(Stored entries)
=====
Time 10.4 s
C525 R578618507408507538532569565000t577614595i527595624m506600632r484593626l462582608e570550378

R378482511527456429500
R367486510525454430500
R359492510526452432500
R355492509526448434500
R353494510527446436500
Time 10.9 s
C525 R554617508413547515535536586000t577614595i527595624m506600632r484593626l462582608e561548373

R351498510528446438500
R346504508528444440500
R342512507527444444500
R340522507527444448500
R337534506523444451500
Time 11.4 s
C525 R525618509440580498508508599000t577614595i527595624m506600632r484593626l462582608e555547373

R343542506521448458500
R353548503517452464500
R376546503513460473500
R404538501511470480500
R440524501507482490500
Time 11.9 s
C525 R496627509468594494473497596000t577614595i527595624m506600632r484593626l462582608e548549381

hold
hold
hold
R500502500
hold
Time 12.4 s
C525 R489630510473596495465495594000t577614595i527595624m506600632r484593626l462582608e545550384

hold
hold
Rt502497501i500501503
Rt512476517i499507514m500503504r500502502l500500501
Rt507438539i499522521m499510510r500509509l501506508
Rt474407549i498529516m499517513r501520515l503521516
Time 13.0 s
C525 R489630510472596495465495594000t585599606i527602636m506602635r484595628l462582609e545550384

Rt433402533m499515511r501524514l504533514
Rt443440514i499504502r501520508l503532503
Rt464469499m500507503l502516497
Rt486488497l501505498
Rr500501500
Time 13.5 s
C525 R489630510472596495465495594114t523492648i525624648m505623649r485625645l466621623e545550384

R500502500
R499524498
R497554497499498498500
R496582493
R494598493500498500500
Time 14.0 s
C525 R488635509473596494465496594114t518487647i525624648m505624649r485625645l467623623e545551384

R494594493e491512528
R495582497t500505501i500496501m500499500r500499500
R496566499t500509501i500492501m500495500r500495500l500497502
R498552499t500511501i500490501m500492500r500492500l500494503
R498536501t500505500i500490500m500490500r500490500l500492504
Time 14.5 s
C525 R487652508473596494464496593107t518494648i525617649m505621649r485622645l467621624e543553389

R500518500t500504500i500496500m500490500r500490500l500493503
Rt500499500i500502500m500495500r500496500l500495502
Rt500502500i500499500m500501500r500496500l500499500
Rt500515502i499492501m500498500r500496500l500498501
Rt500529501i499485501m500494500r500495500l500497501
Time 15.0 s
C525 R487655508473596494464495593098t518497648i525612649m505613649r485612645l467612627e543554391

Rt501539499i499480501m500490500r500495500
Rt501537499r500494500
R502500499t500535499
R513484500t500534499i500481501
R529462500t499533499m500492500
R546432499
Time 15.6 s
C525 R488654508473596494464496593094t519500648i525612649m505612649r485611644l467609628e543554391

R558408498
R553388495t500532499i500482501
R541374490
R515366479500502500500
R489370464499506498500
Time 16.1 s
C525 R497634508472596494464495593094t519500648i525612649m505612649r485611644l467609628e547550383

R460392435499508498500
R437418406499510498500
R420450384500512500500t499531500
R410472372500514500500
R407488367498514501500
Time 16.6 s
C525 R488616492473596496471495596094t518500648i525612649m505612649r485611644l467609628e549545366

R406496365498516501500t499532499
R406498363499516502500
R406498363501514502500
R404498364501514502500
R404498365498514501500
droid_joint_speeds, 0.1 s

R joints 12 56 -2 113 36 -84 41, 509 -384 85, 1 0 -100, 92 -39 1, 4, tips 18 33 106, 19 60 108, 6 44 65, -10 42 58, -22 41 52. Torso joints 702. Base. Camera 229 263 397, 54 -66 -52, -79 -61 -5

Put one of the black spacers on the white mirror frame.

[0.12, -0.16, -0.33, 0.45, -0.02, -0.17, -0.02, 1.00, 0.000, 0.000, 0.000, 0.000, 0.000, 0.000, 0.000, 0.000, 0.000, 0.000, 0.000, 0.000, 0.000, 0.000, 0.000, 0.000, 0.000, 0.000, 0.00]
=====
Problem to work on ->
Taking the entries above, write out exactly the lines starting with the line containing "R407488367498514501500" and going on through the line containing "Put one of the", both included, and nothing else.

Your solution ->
R407488367498514501500
Time 16.6 s
C525 R488616492473596496471495596094t518500648i525612649m505612649r485611644l467609628e549545366

R406496365498516501500t499532499
R406498363499516502500
R406498363501514502500
R404498364501514502500
R404498365498514501500
droid_joint_speeds, 0.1 s

R joints 12 56 -2 113 36 -84 41, 509 -384 85, 1 0 -100, 92 -39 1, 4, tips 18 33 106, 19 60 108, 6 44 65, -10 42 58, -22 41 52. Torso joints 702. Base. Camera 229 263 397, 54 -66 -52, -79 -61 -5

Put one of the black spacers on the white mirror frame.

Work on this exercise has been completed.